Stanley Kubrick’s final film “Eyes Wide Shut,” about a bizarre night-long sexual odyssey, still baffles many. And according to star Nicole Kidman, the legendary director preferred to preseve some of the movie’s mystery.

In a piece she penned for The Hollywood Reporter, Kidman writes that “people have asked me if Stanley ever told us what ‘Eyes Wide Shut’ was about — and the answer is no. He didn’t believe in interpretation.”

Kidman also dismisses rumors that the film contributed to the demise of her marriage with then-husband and “Eyes Wide Shut” co-star Tom Cruise.

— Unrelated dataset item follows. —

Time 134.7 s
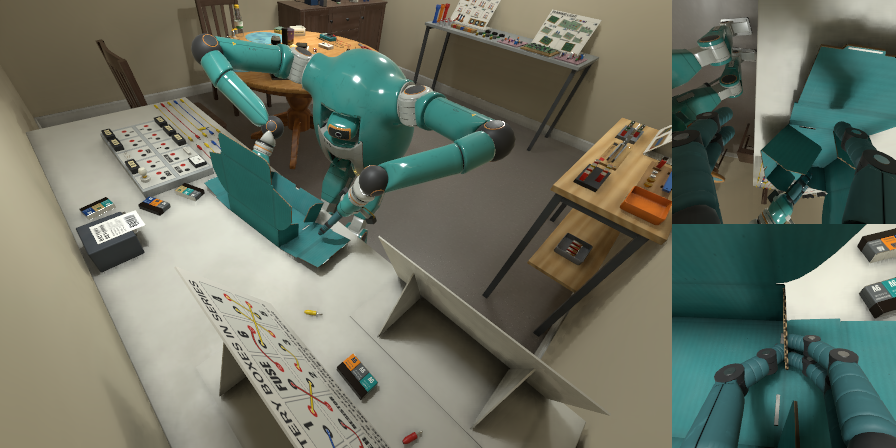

“People thought that making the film was the beginning of the end of my marriage — but I don’t really think it was. Tom and I were close then, and it was very much the three of us,” she writes about her relationship with both Cruise and Kubrick. The film came out in 1999 and the couple officially divorced in 2001.

Kidman reveals that Kubrick based Kidman and Cruise’s troubled characters, Alice and Bill Harford, on their real-life marriage. “Onscreen, the husband and wife are at odds, and Stanley wanted to use our marriage as a supposed reality. That was Stanley: He used the movie as provocation, pretending it was our sex life. Which we weren’t oblivious to, but obviously it wasn’t us. We both decided to dedicate ourselves to a great filmmaker and artist.”

The actress admits she was wary of the movie’s blatant sexuality but felt safe while working with the veteran director. She goes on to say that more “extreme” footage was left out of the finished film.

“Stanley had to coax me into some of the sexuality in the film in the beginning, but we shot things that were a lot more extreme that didn’t end up in the movie,” she explains. “I did feel safe — I never felt it was exploitive or unintelligent. He was very different with women than he was with men. He has daughters, so he was very paternal with me.”

Kubrick was 70-years-old when he died of a heart attack in March 1999, just four days after screening his final cut of “Eyes Wide Shut.”

Kidman said she nearly phoned Kubrick the night before he died: “I remember thinking (he) was frail, and … if I were more intuitive I would have realized that he was not well. One of the worst things … was, I was going to call him and I didn’t. Instead I got a phone call (the next day) saying Stanley was dead. It was one of my great regrets that I didn’t call him that night.”